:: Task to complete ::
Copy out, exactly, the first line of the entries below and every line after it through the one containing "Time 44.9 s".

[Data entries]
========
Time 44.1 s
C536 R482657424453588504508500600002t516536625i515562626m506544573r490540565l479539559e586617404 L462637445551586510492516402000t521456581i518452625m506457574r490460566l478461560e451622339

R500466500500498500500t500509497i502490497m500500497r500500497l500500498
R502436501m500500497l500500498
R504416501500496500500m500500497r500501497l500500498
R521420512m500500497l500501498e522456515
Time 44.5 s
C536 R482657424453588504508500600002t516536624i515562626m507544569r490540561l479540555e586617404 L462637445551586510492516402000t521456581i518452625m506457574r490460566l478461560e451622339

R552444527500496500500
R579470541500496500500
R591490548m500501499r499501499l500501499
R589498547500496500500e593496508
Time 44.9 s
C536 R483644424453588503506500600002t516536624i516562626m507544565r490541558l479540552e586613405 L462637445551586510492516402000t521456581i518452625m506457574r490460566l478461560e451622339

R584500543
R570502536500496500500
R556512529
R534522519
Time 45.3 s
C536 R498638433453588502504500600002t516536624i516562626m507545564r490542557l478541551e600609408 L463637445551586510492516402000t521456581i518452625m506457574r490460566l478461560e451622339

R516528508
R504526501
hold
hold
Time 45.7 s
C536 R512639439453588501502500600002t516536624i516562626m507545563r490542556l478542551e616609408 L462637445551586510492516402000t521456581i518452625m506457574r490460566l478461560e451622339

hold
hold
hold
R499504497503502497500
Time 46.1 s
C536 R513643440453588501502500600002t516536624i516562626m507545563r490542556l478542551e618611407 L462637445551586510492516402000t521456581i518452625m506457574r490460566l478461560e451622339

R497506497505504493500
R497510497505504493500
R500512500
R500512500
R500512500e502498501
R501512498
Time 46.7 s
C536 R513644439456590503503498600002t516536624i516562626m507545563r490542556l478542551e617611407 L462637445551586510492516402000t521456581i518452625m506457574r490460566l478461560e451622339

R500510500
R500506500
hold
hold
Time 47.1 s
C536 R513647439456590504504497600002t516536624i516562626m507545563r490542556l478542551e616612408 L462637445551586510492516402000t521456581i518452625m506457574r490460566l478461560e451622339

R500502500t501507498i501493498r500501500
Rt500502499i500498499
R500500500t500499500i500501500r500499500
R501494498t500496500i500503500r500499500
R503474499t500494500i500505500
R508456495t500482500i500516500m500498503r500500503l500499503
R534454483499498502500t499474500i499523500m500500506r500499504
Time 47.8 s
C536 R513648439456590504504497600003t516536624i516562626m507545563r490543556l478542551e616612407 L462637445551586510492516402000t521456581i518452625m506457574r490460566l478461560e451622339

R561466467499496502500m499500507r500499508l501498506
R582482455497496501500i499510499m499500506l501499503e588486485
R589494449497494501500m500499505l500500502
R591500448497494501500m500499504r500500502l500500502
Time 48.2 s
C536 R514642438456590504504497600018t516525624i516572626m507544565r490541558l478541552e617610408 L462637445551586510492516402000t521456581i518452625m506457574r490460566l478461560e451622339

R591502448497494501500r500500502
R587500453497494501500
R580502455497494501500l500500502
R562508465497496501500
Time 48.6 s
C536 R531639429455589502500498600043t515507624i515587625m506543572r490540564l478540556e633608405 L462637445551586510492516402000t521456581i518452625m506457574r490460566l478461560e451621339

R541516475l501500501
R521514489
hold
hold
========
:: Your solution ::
Time 44.1 s
C536 R482657424453588504508500600002t516536625i515562626m506544573r490540565l479539559e586617404 L462637445551586510492516402000t521456581i518452625m506457574r490460566l478461560e451622339

R500466500500498500500t500509497i502490497m500500497r500500497l500500498
R502436501m500500497l500500498
R504416501500496500500m500500497r500501497l500500498
R521420512m500500497l500501498e522456515
Time 44.5 s
C536 R482657424453588504508500600002t516536624i515562626m507544569r490540561l479540555e586617404 L462637445551586510492516402000t521456581i518452625m506457574r490460566l478461560e451622339

R552444527500496500500
R579470541500496500500
R591490548m500501499r499501499l500501499
R589498547500496500500e593496508
Time 44.9 s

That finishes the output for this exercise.